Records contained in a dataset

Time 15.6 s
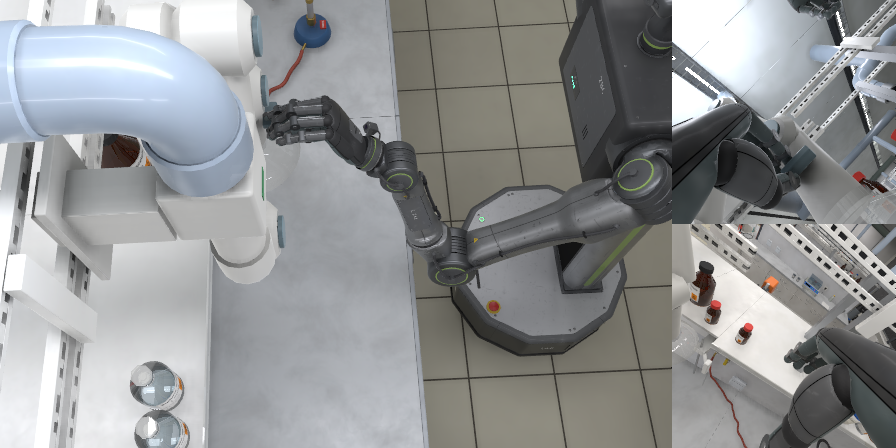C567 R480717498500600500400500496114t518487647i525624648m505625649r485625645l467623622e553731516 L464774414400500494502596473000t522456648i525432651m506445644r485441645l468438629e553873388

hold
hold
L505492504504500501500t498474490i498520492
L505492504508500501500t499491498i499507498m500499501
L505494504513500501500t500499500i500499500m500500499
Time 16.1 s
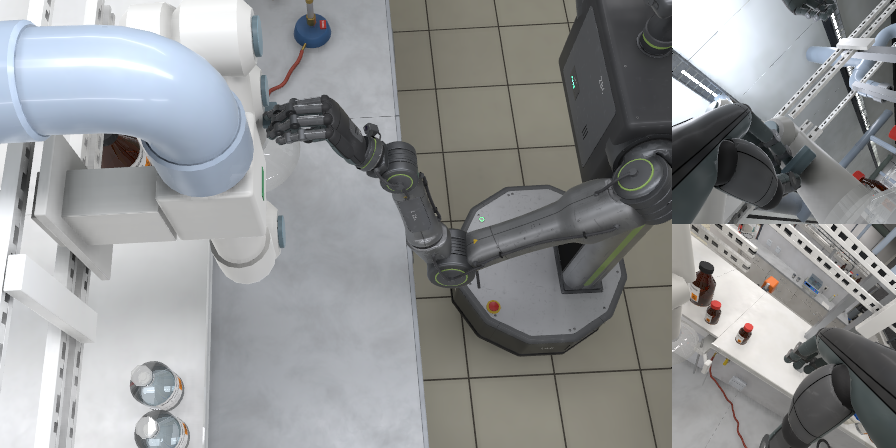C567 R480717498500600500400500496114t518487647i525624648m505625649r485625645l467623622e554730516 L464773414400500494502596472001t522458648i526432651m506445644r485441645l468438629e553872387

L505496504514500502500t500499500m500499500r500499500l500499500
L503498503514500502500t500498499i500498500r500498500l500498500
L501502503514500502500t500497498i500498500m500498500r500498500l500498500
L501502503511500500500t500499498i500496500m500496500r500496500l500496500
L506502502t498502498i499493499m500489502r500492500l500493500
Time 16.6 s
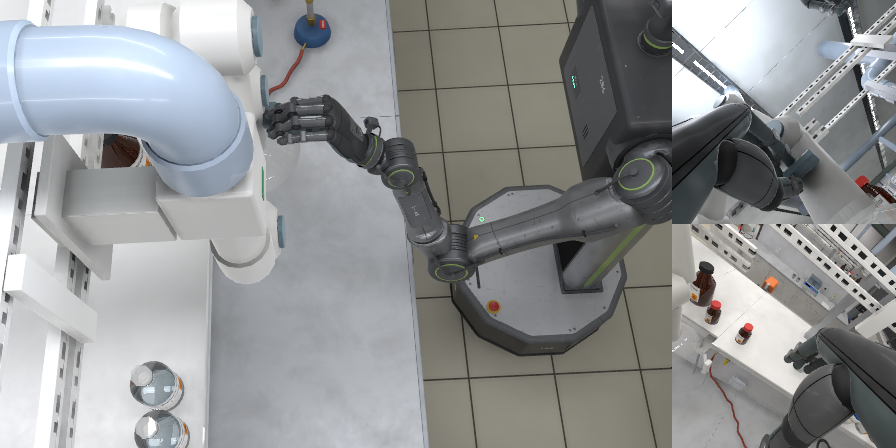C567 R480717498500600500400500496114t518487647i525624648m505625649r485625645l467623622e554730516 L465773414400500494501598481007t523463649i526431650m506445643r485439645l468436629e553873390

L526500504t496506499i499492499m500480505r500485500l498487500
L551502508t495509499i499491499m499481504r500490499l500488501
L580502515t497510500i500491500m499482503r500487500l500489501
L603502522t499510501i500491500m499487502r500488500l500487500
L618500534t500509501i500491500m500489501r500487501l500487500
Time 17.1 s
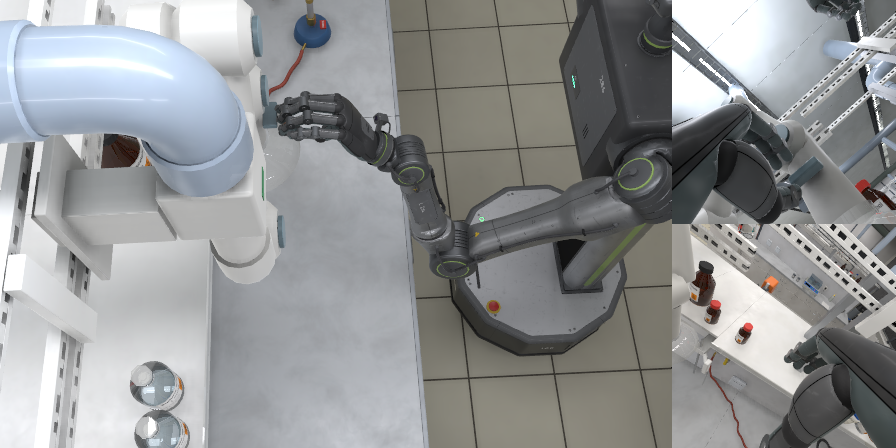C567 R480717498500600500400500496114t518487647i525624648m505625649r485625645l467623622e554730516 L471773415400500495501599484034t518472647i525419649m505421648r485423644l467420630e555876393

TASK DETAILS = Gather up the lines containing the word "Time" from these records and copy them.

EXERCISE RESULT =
Time 15.6 s
Time 16.1 s
Time 16.6 s
Time 17.1 s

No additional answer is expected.